Nowadays everyone is talking about stereo 3D and it seems that finally it is about time for the technology to become mainstream and everybody to have some sort of 3D solution available at home, and not to see 3D movies just at the cinema anymore, but also to be able to enjoy all kinds of stereo 3D content at home. Of course it will take at least a few more years in order for the different stereo 3D solutions to become widely adopted and become a common thing in our everyday life, but the good thing is that we are seeing a lot of efforts being put to promote the technology. And although we already have quite a lot of products on the market and more are soon to become available, we still have some issues regarding interoperability and of course the lack of a lot of content in 3D. But in order for you to better understand what problems we are currently facing in 3D technology and the already available implementations we should go back at the beginning of this century and take a look at what happened in the last 10 years.

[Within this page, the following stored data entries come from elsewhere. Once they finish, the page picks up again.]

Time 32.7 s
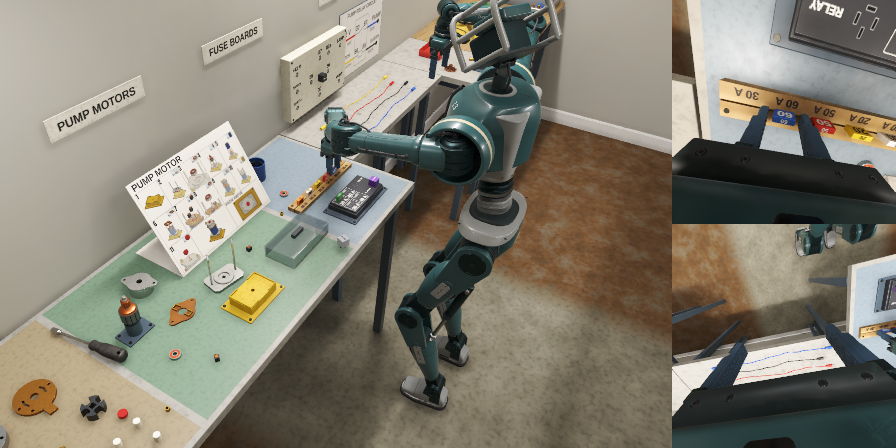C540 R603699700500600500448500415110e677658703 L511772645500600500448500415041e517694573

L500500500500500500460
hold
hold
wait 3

Let’s get back to the part where Nvidia started to develop their interest in stereo 3D technology, especially for PC gaming, and thus acquiring the team that worked on the Wicked3D product over at Metabyte. Somewhere around 2001 Nvidia already had an additional stereo 3D driver of their own to go along with the Detonator and later Forceware graphical drivers, designed for the company’s GPUs. The stereo 3D driver had to be installed after the GPU driver, in order for the additional functionality to support anaglyph and page flipping stereo 3D output to be available as an option. These drivers worked for the TNT, TNT2 and Vanta as well as GeForce, GeForce 2 and 3 GPUs, and of course the professional Quadro graphic solutions, being made by Nvidia back at around that time. It is interesting to note that even back then Nvidia was thinking about the use of stereo 3D not only for gaming, but also in the professional field for users that needed to have more realistic 3D visualizations in their workflow. And now, years later that way of thinking still haven’t changed as with its new 3D Vision product Nvidia still supports both the consumer GeForce and the professional Quadro users in their need for stereo 3D visualizations. In time Nvidia continued to improve the support of their drivers and even added support for additional hardware like HMD devices (Head Mounted Displays) and in the following few years the Nvidia stereo 3D driver became the most used and relied on solution for different type of products that supported stereo 3D visualizations. So you could not only use the cheap paper anaglyph red-cyan glasses on your normal monitor (CRT displays at that time) or a pair of more expensive LC (Liquid Crystal) shutter glasses that also worked with CRT monitors, but required higher refresh rate models to function without noticeable flickering, but also a 3D HMD device or other exotic solution too. At that time Nvidia had no competition in the area of stereo 3D for gaming and the PC gaming was booming with a lot of interest in further development of the immersion while playing games. But then again stereo 3D was still far from becoming a mainstream technology and was still more like an enthusiasts and early adopters thing.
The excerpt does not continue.